Docker | Algorist

Building a CI pipeline for R packages in gitlab

Sat, 06 Feb 2021 00:00:00 +0000

Continuous Integration (CI) is not a tool but a practice of continually merging in new behaviour/features into a released product. To facilitate this practice without exposing end users to unstable behaviour and bugs, testing needs to be standardised and automated. It’s no wonder then that CI is often associated with Test Driven Development (TDD), which mandates that you write your tests first, working backwards to the write the minimal code that should pass each test.

At first glance CI is not directly relevant to consultancy projects or products for internal use, which I tend to spend most of my time working on. However, it is a good discipline to foster ahead of developing packages for wider use, saves time when bug squashing and gives a framework for collaborating with other people (protect the master branch!).

The version control tool of choice (for the moment at least) for my company’s team is Gitlab. I had noticed on the platform there is the option to use inbuilt CI/CD tools on projects and products. I was generally aware of CI and agreed with the idea of standardising and streamlining tests on code so I thought I would give it a go.

I went to Stack Overflow for inspiration (as usual). From there I built the pipeline in yaml syntax, below.

image: rocker/r-base
stages:
- test
- quality
default:
before_script:
- mkdir -p installed_deps
- echo 'R_LIBS="installed_deps"' > .Renviron
- echo 'R_LIBS_USER="installed_deps"' >> .Renviron
- echo 'R_LIBS_SITE="installed_deps"' >> .Renviron
test:
stage: test
script:
- apt-get update
- apt-get install --yes --no-install-recommends r-cran-testthat r-cran-devtools
- R -e "devtools::install_deps(dependencies = TRUE)"
- R CMD build . --no-build-vignettes --no-manual
- PKG_FILE_NAME=$(ls -1t *.tar.gz | head -n 1)
- R CMD check "${PKG_FILE_NAME}" --no-build-vignettes --no-manual
cache:
key: "$CI_COMMIT_REF_SLUG"
paths:
- installed_deps/
artifacts:
paths:
- '*.Rcheck/'
only:
- master
- dev
quality:
stage: quality
include:
template: Jobs/Code-Quality.gitlab-ci.yml

What does it do? Well, we start with the base R docker image from the rocker project, making sure that the package lists are up to date (pretty sure this is built on Debian linux, so the package manager would be dpkg).

Before we start on the actual job scripts, we run some code to make a folder called installed_deps and declare some environment variables in .Renviron to let R know this is the place to install packages. This is important for caching, described further below.

Next we focus on the test job.
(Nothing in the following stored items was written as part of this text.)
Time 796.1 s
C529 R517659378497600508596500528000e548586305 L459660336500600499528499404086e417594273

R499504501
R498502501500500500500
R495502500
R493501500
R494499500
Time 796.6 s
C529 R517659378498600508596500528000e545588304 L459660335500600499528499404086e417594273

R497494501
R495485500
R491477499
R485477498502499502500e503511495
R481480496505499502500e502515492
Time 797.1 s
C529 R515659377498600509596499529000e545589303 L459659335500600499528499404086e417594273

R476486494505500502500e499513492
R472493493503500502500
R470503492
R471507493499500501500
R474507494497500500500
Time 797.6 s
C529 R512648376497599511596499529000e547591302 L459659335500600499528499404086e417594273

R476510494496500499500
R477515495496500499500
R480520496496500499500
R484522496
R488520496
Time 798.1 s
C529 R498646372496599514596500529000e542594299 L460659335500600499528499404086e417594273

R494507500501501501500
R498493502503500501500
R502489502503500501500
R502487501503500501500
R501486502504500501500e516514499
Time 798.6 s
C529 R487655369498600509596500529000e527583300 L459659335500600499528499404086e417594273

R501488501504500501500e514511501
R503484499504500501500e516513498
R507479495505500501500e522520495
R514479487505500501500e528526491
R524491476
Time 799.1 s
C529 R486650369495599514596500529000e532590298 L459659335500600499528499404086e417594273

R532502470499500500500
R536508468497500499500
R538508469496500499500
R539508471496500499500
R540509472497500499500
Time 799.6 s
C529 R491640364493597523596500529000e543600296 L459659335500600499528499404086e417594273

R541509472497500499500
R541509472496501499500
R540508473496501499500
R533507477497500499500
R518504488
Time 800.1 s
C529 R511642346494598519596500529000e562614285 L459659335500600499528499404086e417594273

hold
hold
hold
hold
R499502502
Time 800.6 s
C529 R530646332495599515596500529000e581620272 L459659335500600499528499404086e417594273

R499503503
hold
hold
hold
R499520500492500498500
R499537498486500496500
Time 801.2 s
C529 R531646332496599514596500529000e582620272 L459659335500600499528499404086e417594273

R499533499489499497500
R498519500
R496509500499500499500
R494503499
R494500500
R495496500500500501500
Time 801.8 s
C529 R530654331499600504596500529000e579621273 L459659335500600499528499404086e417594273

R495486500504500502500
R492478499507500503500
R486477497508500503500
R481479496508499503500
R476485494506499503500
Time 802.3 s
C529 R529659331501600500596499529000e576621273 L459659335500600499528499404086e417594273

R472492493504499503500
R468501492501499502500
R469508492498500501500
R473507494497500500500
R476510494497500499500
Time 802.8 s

We install the bare minimum R libraries on top of base R so that we can test the package: testthat and devtools. Note we elect to install no recommended packages alongside to make sure the container is as debloated as possible.

After this we install all the dependencies that are specified in the DESCRIPTION file you wrote as part of your R package. When I used the original Stack answer above, it did not have the dependencies = TRUE argument, which meant that none of my suggested packages were installed. This caused my build to fail because some of my tests depended on them; however, for most use cases you may not need this argument.

As part of this stage we also define the cache to include the R library folder we set up in the before_script: section. This makes subsequent jobs run a lot faster (>5 times in my experience) because we don’t have to install packages again if they haven’t changed on CRAN. Note that this cache is only available for this stage, unless we define the cache outside of the stage.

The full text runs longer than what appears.